MagicBus, une auberge de jeunesse itinérante dans un bus aménagé

Voyager sans contraintes, en petit groupe, loin du tourisme de masse… C’est le nouveau concept du MagicBus, sorte d’auberge de jeunesse itinérante. Lisette Abadie, sa fondatrice toulousaine, propose à ses clients des road-trip d’une semaine, ou plus, à bord de son bus aménagé, pour découvrir la France et l’Europe, en marge des sentiers battus.

Une auberge de jeunesse itinérante, qui suit le voyageur là où le portent ses envies. C’est le principe du MagicBus, imaginé par Lisette Abadie. Cette jeune Toulousaine, globe-trotteuse dans l’âme, vient de terminer l’aménagement intérieur de son bus et lance son offre d’hébergement amovible. Par petit groupe de huit personnes, les participants pourront partir en road-trip sans se soucier de la logistique.

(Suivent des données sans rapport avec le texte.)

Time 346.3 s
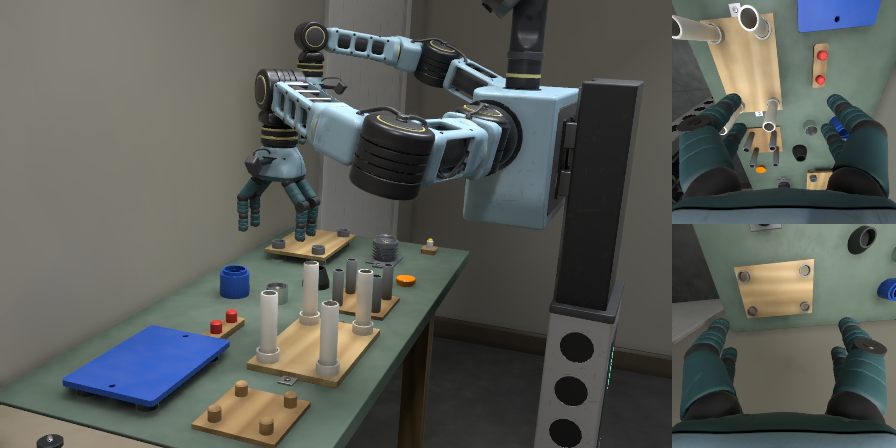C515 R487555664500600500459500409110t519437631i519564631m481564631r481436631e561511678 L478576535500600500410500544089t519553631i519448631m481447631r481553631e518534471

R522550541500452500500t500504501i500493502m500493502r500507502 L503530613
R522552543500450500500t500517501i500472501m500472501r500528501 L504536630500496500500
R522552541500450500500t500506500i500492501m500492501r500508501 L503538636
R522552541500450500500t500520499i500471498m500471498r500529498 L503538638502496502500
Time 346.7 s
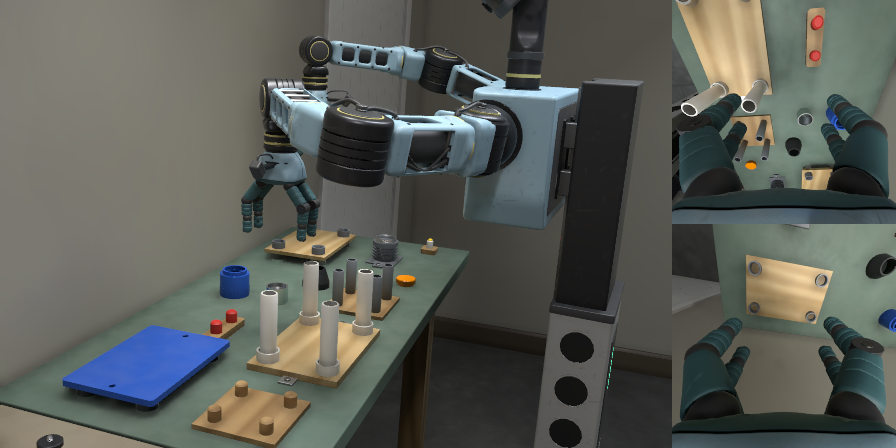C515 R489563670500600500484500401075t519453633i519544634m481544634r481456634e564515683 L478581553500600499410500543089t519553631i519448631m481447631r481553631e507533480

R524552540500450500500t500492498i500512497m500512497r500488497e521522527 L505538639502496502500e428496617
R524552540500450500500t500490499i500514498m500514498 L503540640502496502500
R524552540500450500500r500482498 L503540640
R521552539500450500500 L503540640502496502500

C’est lors d’un voyage en Nouvelle-Zélande, il y a cinq ans, que l’idée a germé dans la tête de Lisette Abadie, adepte d’un tourisme sans contraintes. « J’ai d’abord découvert ce pays en bus, puis en stop, en logeant dans des auberges de jeunesse, mais la localisation de ces dernières m’obligeait à rester en ville. De plus, celles-ci étant essentiellement destinées aux étrangers, il était difficile de faire connaissance avec les locaux », regrette-t-elle. Elle finit par opter pour des déplacements en van. Choix qui ne l’astreint plus aux grandes villes, mais qui laisse entier le problème des rencontres.

Bienvenus à bord du MagicBus, l’auberge de jeunesse itinérante

La jeune Toulousaine a donc fait un mix de toutes ses préoccupations pour développer sa nouvelle activité : le MagicBus. Il permet aux voyageurs de se rendre où ils veulent, quand ils le désirent, de s’arrêter quand bon leur semble, de se mêler à la population autochtone tout en partageant une expérience humaine avec des partenaires d’itinéraire.

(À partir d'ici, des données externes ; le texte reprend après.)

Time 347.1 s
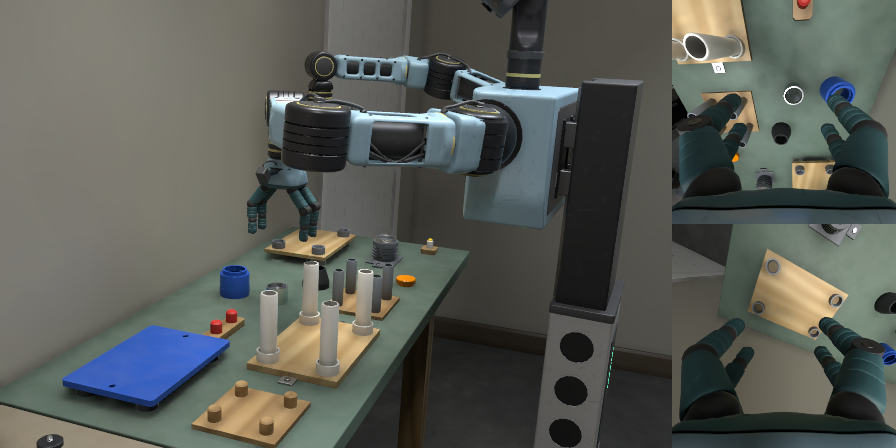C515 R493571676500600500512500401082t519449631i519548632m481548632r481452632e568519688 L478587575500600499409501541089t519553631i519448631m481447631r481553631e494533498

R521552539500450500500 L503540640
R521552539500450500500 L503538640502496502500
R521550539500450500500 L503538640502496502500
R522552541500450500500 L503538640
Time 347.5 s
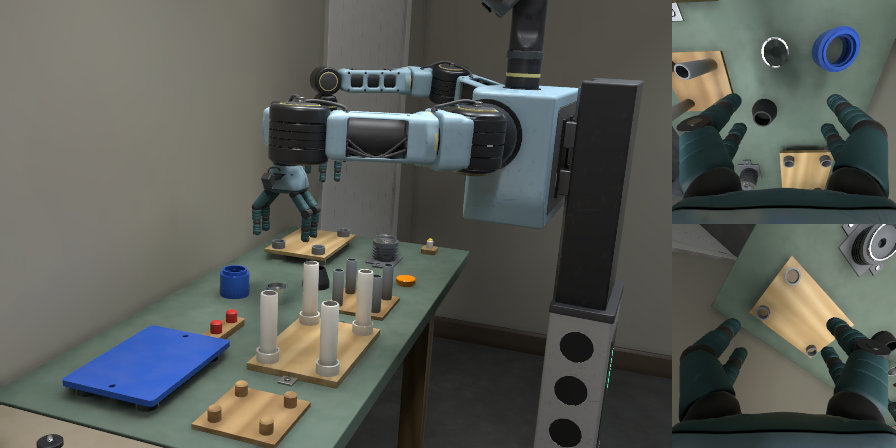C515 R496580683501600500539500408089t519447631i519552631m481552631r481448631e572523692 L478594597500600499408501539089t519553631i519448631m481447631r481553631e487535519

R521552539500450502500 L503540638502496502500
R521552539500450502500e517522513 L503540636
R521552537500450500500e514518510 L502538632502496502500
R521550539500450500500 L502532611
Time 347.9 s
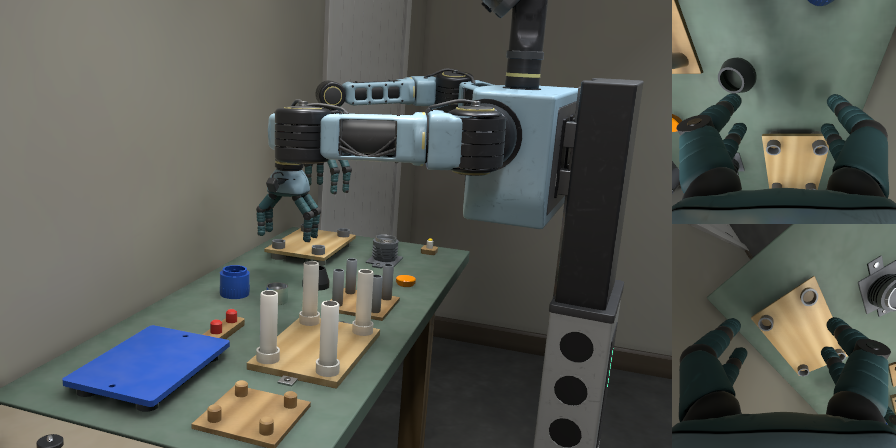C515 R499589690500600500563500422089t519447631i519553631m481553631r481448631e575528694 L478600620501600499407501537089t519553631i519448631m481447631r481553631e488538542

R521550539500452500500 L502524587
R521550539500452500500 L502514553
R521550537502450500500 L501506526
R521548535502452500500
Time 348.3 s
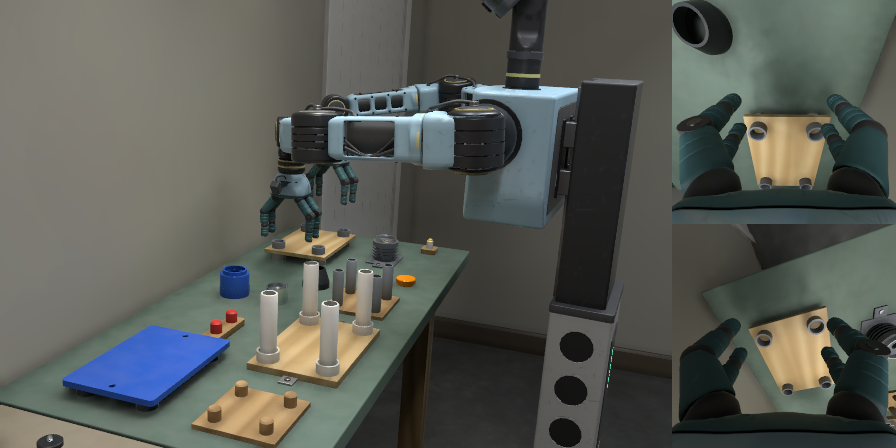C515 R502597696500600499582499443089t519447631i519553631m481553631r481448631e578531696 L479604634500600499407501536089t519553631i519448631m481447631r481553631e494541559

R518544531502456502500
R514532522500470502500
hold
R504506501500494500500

Le principe est simple : pendant trois mois, le bus aménagé sillonne les routes en fixant des points d’étapes chaque semaine. Les voyageurs montent à bord ou terminent leur séjour lors de ces escales. Entre les deux, l’itinéraire est totalement libre. « Je donne rendez-vous au groupe à l’aéroport d’une ville étape, puis ce sont eux qui décideront de notre trajet et de nos différents arrêts, jusqu’à la ville d’arrivée », explique Lisette Abadie. Une liberté totale donc pour les participants. Et s’ils se trouvent en manque d’idées, la jeune femme pourra leur proposer ses coups de cœur.

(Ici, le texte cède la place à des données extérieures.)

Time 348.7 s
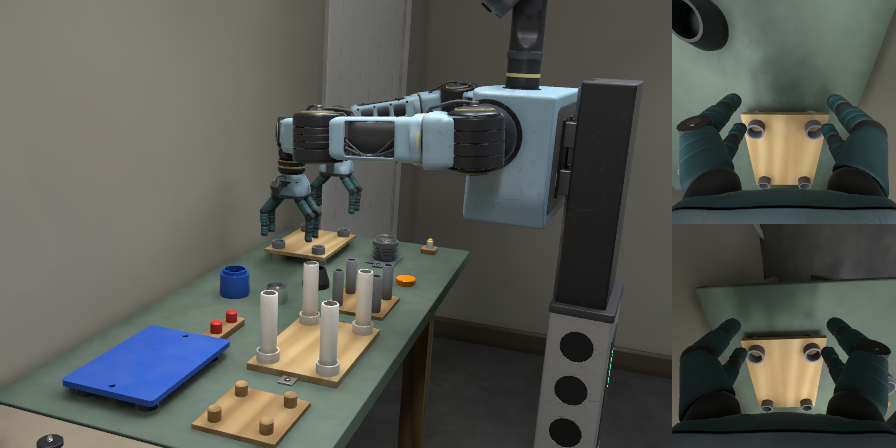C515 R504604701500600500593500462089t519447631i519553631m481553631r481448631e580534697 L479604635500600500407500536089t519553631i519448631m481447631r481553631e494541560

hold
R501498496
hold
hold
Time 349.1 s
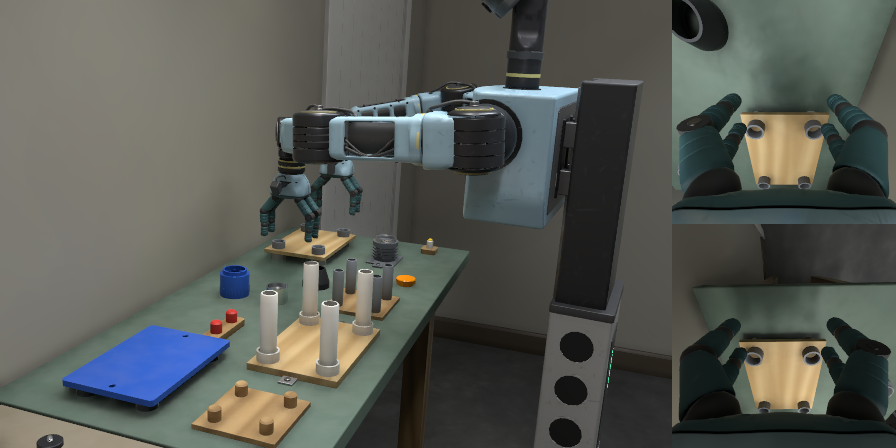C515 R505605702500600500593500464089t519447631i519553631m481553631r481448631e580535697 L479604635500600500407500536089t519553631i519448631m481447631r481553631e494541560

À l’intérieur du bus, tout le confort est assuré. « Nous disposons d’une salle de bain, de toilettes sèches nouvelle génération, d’une cuisine, d’un lieu de vie qui se transforme en dortoir la nuit venue, les lits étant amovibles. Et tout est conçu pour garantir une autonomie en électricité (produite par huit panneaux solaires positionnés sur le toit et stockée dans quatre grosses batteries situées dans les soutes), en eau et en gaz d’au moins sept jours », précise l’organisatrice.

Concernant la vie quotidienne à bord du MagicBus, c’est la collaboration qui règne. Lisette Abadie gère toute la logistique. « Mais j’ai parfois besoin d’un coup de main pour changer les configurations du bus. Passer de l’aménagement du lieu de vie à celui de dortoir demande un certain nombre de manipulations », témoigne-t-elle. De même, si elle s’occupe de faire les courses, tout le monde doit participer à l’élaboration des repas.

La France avant l’Europe

Le forfait comprend le transport, l’hébergement, les petits-déjeuners et un repas par jour. Les activités restent à la charge des voyageurs. Excepté lors des semaines à thème. Par exemple, entre Marseille et Toulouse, l’organisatrice a concocté un séjour ‘’agriculture biologique’’. Elle y propose notamment des visites d’une rizière biologique ou d’une ferme en permaculture…

Le premier départ aura lieu à Toulouse, le 13 septembre. Pour un tour de France complet, semaine après semaine. Ainsi, une escale est d’abord prévue à Pau, puis à Bordeaux, avant de rejoindre Nantes et de poursuivre jusqu’à Quimper. Ensuite, viendront Caen, Lille, Strasbourg, Dijon, Grenoble, Marseille pour revenir enfin à Toulouse. « Entre chaque ville escale, c’est quartier libre. No plan is the best plan (pas de plan, c’est le plan) », lance Lisette Abadie, enthousiaste.

L’hiver prochain, elle emmènera ses clients vers les Alpes à la découverte de la Suisse, de l’Autriche, de la Slovénie et de l’Italie… « Si la situation sanitaire le permet », précise-t-elle avec prudence.